Well, written out as a "concrete syntax pattern", this looks somewhat 
like "pattern(x) = x + 0 ==> x". There exist lots of tools that do this, 
MatchO maybe can be extended to do it with similar syntax, although some 
feature may be missing from a fully fledged term rewriting engine (order 
of rule application, traversal etc).  (I must admit I have not used any 
of these as of now, so I'm only repeating what I saw elsewhere. I still 
have to figure out what is feasible to implement).

>
> It's maintainable because later, when you want to also replace "x*1" 
> with just "x", and a few
> other similar patterns, you can make this into a generic function:
>
> void replaceIdentity(MyTokenType type, String value, AST root) {
>     List<AST> asts = root.findAncestorsOfType(type);
>     for (AST ast: plusses) {
>            if (ast.getChildCount() == 2             && 
> ast.getSecondChild().getType() == MyTokenTypes.INTEGER
>                && ast.getSecondChild().getText().equals("0")) {
>             ast.replaceMyself(ast.getFirstChild());  // replace "x OP 
> VALUE" with just "x"
>         }
>     }
> }
>
> And now, you just have:
> replaceIdentity(MyTokenType.PLUS, "0", root); // replace "x+0" with "x"
> replaceIdentity(MyTokenType.MINUS, "0", root);// replace "x-0" with "x"
> replaceIdentity(MyTokenType.MULTIPLY, "1", root);// replace "x*1" with 
> "x"
> replaceIdentity(MyTokenType.DIVIDE, "1", root);// replace "x/1" with "x"

Once you have such a generic function, indeed it looks interesting.

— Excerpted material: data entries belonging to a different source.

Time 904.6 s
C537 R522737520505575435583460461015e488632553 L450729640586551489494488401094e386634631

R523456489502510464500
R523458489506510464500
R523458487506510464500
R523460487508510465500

If 
your application is built on top of a few of those, maybe this would 
also appeal to me. For our purposes, we need to recognize lots of 
patterns, that's why I prefer pattern matching :-)
>
> I don't see how an ANTLR treewalker lets you make things modular (and 
> thus maintainable)
> like this.

Me too. As said above, for transformations I would prefer patterns and a 
pattern-matching-engine.
>
>
>> Also, you make yourself highly dependent on the underlying 
>> tree-model, which changed a lot from antlr2 to antlr3.
>
> Assuming by "tree-model", you mean the shape of the AST you're 
> creating, no,
> that wouldn't (or shouldn't) change with the version of ANTLR that you're
> using. You build the AST to be the shape that you want, regardless of 
> ANTLR version.

Have you used antlr3? In our application, the migration to antlr3 is a 
major effort. For example, an antlr2 AST node can be a singular node,or 
a node with a sibling, which has another sibling. So, it can be either a 
node or a list of nodes. If your code depends on this, you end up 
replacing many type definitions with List<AST>. Or you add the nodes you 
actually want to return to a dummy parent, return the first child of 
that parent, and let the caller find out if the returned node has a 
parent and if so, regard all its childs as the rest of the list. If you 
did not write your program in such a fashion, maybe the translation to 
antlr3 gets easier then. But still, there is a function called 
"setNextSibling" in antlr2. How do you emulate that in antlr3? You have 
to distinguish lots of special cases to find out if it means: addChild, 
deleteChild, deleteRangeOfChildren .. whatever.
>
> I think "hand-written" code to walk an AST is less
> dependent on AST structure than an ANTLR treewalker is.
> For example, suppose I want to find all the ancestor nodes of type
> "INT". The "hand-written" code is something like:
>
> List<AST> nodes = someNode.findAncestorsOfType(MyLanguageTokenTypes.INT);
>
> ...while the ANTLR treewalker that does the same thing consists of the
> *entire* tree shape, with extra code added. The ANTLR treewalker forces
> you to specify much more info than you actually care about.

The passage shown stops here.